I'll use a good round number like 1,000. If you want to download that many pages from a single site, it's going to take a lot longer than if you want to download 1,000 pages that are spread out across dozens or hundreds of sites. The reason is that if you hit a single site with a whole bunch of concurrent requests, you'll probably end up getting blocked.

So you have to implement a type of "politeness policy," that issues a delay between multiple requests on a single site. The length of that delay depends on a number of things. If the site's robots.txt file has a crawl-delay entry, you should respect that. If they don't want you accessing more than one page per minute, then that's as fast as you should crawl. If there's no crawl-delay, you should base your delay on how long it takes a site to respond. For example, if you can download a page from the site in 500 milliseconds, you set your delay to X. If it takes a full second, set your delay to 2X. You can probably cap your delay to 60 seconds (unless crawl-delay is longer), and I would recommend that you set a minimum delay of 5 to 10 seconds.

I wouldn't recommend using Parallel.ForEach for this. My testing has shown that it doesn't do a good job. Sometimes it over-taxes the connection and often it doesn't allow enough concurrent connections. I would instead create a queue of WebClient instances and then write something like:

// Create queue of WebClient instances
BlockingCollection<WebClient> ClientQueue = new BlockingCollection<WebClient>();
// Initialize queue with some number of WebClient instances

// now process urls
foreach (var url in urls_to_download)
{
    var worker = ClientQueue.Take();
    worker.DownloadStringAsync(url, ...);
}

When you initialize the WebClient instances that go into the queue, set their OnDownloadStringCompleted event handlers to point to a completed event handler. That handler should save the string to a file (or perhaps you should just use DownloadFileAsync), and then the client, adds itself back to the ClientQueue.

In my testing, I've been able to support 10 to 15 concurrent connections with this method. Any more than that and I run into problems with DNS resolution (`DownloadStringAsync' doesn't do the DNS resolution asynchronously). You can get more connections, but doing so is a lot of work.

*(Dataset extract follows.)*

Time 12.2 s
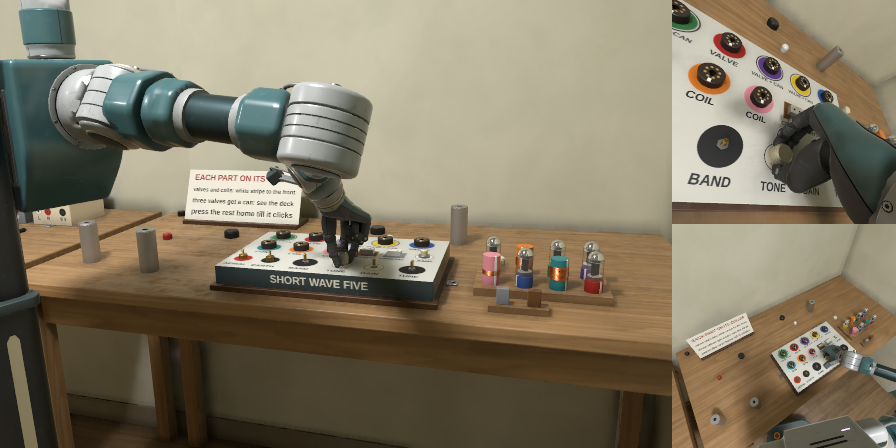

That's the approach I've taken in the past, and it's worked very well for downloading thousands of pages quickly. It's definitely not the approach I took with my high performance Web crawler, though.

I should also note that there is a huge difference in resource usage between these two blocks of code:

WebClient MyWebClient = new WebClient();
foreach (var url in urls_to_download)
{
    MyWebClient.DownloadString(url);
}

---------------

foreach (var url in urls_to_download)
{
    WebClient MyWebClient = new WebClient();
    MyWebClient.DownloadString(url);
}

The first allocates a single WebClient instance that is used for all requests. The second allocates one WebClient for each request. The difference is huge. WebClient uses a lot of system resources, and allocating thousands of them in a relatively short time is going to impact performance. Believe me ... I've run into this. You're better off allocating just 10 or 20 WebClients (as many as you need for concurrent processing), rather than allocating one per request.

Jim Mischel
  • 131,090
  • 20
  • 188
  • 351
  • i've read somewhere that manually resolving the dns for the site and using it for DownloadStringAsync helps performance. Ever tried that Jim? – paradox Sep 19 '11 at 17:41
  • @paradox: Yes, you resolve the DNS ahead of time so that it's likely to be in your machine's DNS resolver cache. I do something quite similar to that in my crawler, and I can get upwards of 100 connections per second by doing it. It's kind of a pain to do for a simple downloading application, though. Note, though, that for a single request, doing the DNS and then making the request isn't going to execute any faster than just issuing the request. Resolving the DNS ahead of time only makes things faster if you can do it while other pages are being downloaded. – Jim Mischel Sep 19 '11 at 18:03
  • what about the parallel foreach done this way ? https://stackoverflow.com/questions/46284818/parallel-request-to-scrape-multiple-pages-of-a-website – sofsntp Sep 26 '17 at 08:43
  • @sofsntp: it works, although the `Sleep` loop is dissatisfying. He's basically limiting the number of threads in much the same way I am. He's just using more code to do it. – Jim Mischel Sep 26 '17 at 12:58
  • @sofsntp: If you're having trouble, post a question, including a small sample application that illustrates the error. I can't really help you without seeing code. – Jim Mischel Sep 26 '17 at 17:26
  • For this I recommend using Fillmore's solution on throttling : https://joelfillmore.wordpress.com/2011/04/01/throttling-web-api-calls/#comment-204 – PinoyDev Jan 29 '18 at 18:47
4

Why not just use a web crawling framework. It can handle all the stuff for you like (multithreading, httprequests, parsing links, scheduling, politeness, etc..).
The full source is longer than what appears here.